What I really mean is “good enough” argumentation. I’m moved by Winnicott’s notion of “good enough” mothering. But that’s too complicated a term, since it means explaining what Winnicott was saying. (And Winnocott is kind of problematic.)

The “healthy” term, though, is really vexed. For one thing, it’s kind of ableist. While I think that people with all sorts of disabilities can enact [whatever we’re calling good-enough] argumentation, so this isn’t some kind of intentional delegitimizing of people who aren’t healthy, I’m twitchy about how associational thinking is so dominant.
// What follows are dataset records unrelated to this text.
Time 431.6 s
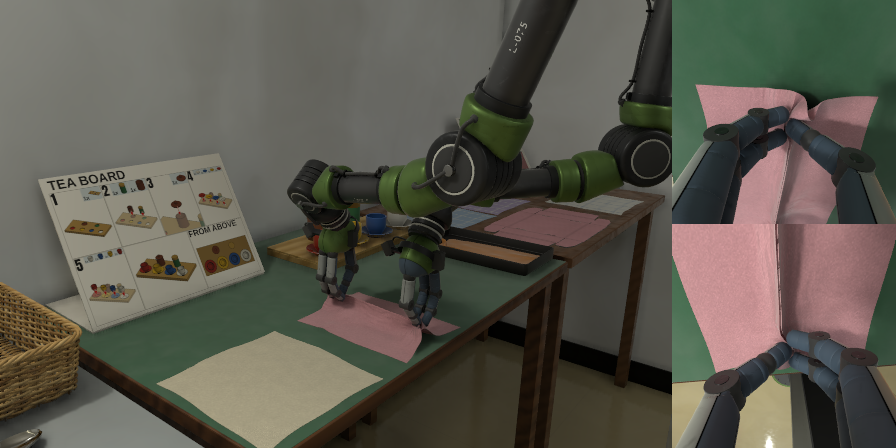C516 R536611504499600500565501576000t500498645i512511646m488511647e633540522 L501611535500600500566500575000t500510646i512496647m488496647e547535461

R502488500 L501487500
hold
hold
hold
If we talk about good enough argumentation as “healthy,” I think there is a good chance of it seeming to say than people who aren’t “healthy” can’t participate.

Second, the “healthy” metaphor seems to me twitch-inducingly close to the ultimately-genocidal metaphors of some people being cancers on or infections of the body politic.
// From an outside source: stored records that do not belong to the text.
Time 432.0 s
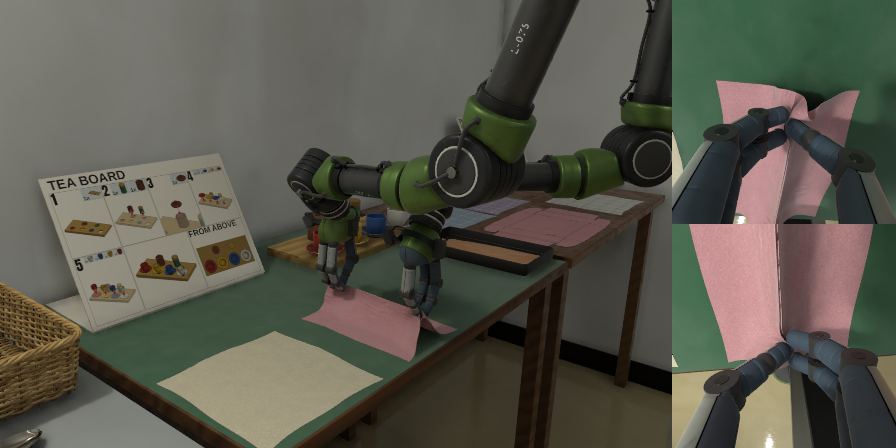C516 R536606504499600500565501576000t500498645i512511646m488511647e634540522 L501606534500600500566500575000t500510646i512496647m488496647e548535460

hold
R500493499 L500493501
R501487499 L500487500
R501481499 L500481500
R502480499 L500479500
In western culture, we tend to think of a “healthy” body as one that is free of bad things (some day, I would love to write a long post about how I think that’s a bastardization, in Burke’s term, of Christian notions). Were we able to think of a “healthy” body as one that is effectively incorporating the challenges of new situations, then “healthy” would be a perfect metaphor for what democracy needs to be.

I’m headed to a conference about healthy rhetoric, and I’d love to be able to offer useful alternatives to that metaphor. Thoughts?
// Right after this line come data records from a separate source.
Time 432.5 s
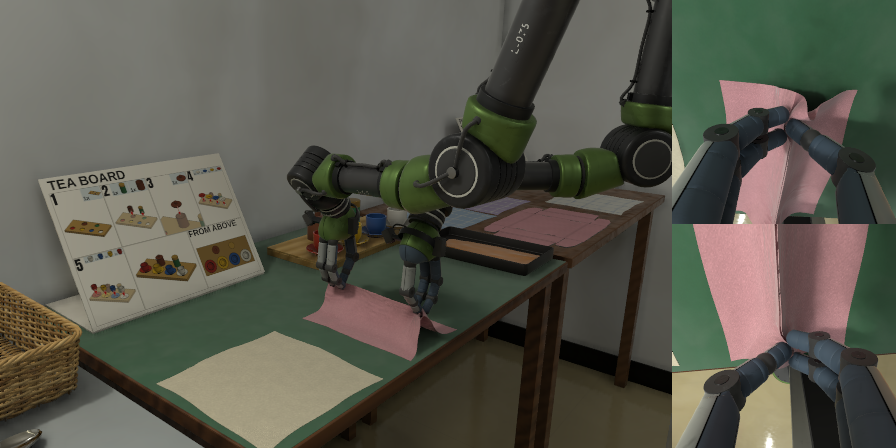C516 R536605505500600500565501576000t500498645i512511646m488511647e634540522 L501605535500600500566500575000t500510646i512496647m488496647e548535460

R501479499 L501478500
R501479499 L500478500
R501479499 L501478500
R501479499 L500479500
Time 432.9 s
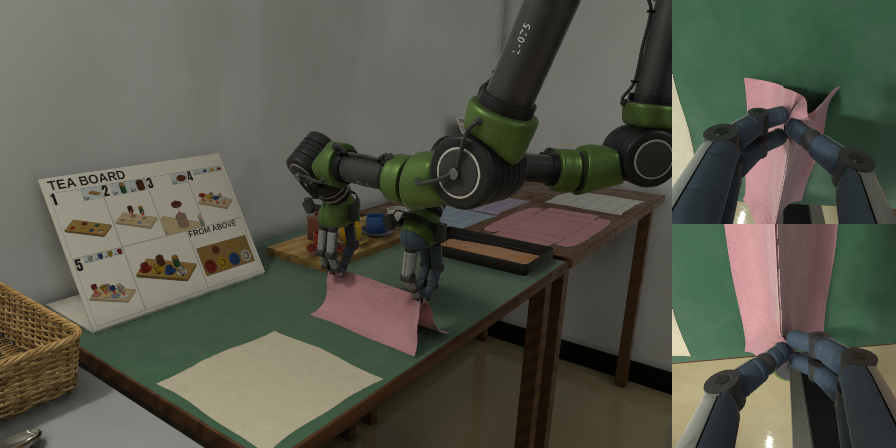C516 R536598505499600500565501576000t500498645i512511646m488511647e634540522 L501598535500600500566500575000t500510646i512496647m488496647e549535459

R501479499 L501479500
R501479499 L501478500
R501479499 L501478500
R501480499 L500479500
5 thoughts on “On “healthy” rhetoric and “healthy” democratic deliberation.”

  1. I use “sustainable” in my work. Very close to Perelman’s universal audience, except I emphasize intergenerational justice in symbolic action, capable of promoting enduring argument.

  2. I may be being too much of literal word weenie here, but are you trying to go for something like salutary, or efficacious? Or even salubrious? Or are you looking for a different way to frame the concept altogether? I keep reading this as a way to describe conversations that are beneficial to the community, but that may be a too literal reading of what you’re saying.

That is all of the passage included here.